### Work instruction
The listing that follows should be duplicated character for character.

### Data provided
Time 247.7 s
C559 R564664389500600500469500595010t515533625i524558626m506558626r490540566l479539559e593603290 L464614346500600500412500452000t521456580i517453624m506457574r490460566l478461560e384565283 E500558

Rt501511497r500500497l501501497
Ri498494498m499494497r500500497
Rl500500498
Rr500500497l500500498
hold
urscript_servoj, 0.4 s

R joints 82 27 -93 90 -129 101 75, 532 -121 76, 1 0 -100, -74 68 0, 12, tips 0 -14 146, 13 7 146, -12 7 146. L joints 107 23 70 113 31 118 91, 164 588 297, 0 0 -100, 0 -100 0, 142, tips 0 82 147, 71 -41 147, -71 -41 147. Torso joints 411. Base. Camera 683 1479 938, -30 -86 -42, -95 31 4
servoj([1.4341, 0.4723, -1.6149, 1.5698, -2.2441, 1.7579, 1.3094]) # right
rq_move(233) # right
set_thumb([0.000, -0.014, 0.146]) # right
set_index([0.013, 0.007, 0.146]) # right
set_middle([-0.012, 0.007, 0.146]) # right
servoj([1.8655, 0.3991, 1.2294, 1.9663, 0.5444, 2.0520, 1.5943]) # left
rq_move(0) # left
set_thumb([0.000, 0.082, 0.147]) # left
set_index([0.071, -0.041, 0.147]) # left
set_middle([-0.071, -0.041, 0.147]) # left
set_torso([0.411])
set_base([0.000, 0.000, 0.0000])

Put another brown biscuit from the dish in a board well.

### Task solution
Time 247.7 s
C559 R564664389500600500469500595010t515533625i524558626m506558626r490540566l479539559e593603290 L464614346500600500412500452000t521456580i517453624m506457574r490460566l478461560e384565283 E500558

Rt501511497r500500497l501501497
Ri498494498m499494497r500500497
Rl500500498
Rr500500497l500500498
hold
urscript_servoj, 0.4 s

R joints 82 27 -93 90 -129 101 75, 532 -121 76, 1 0 -100, -74 68 0, 12, tips 0 -14 146, 13 7 146, -12 7 146. L joints 107 23 70 113 31 118 91, 164 588 297, 0 0 -100, 0 -100 0, 142, tips 0 82 147, 71 -41 147, -71 -41 147. Torso joints 411. Base. Camera 683 1479 938, -30 -86 -42, -95 31 4
servoj([1.4341, 0.4723, -1.6149, 1.5698, -2.2441, 1.7579, 1.3094]) # right
rq_move(233) # right
set_thumb([0.000, -0.014, 0.146]) # right
set_index([0.013, 0.007, 0.146]) # right
set_middle([-0.012, 0.007, 0.146]) # right
servoj([1.8655, 0.3991, 1.2294, 1.9663, 0.5444, 2.0520, 1.5943]) # left
rq_move(0) # left
set_thumb([0.000, 0.082, 0.147]) # left
set_index([0.071, -0.041, 0.147]) # left
set_middle([-0.071, -0.041, 0.147]) # left
set_torso([0.411])
set_base([0.000, 0.000, 0.0000])

Put another brown biscuit from the dish in a board well.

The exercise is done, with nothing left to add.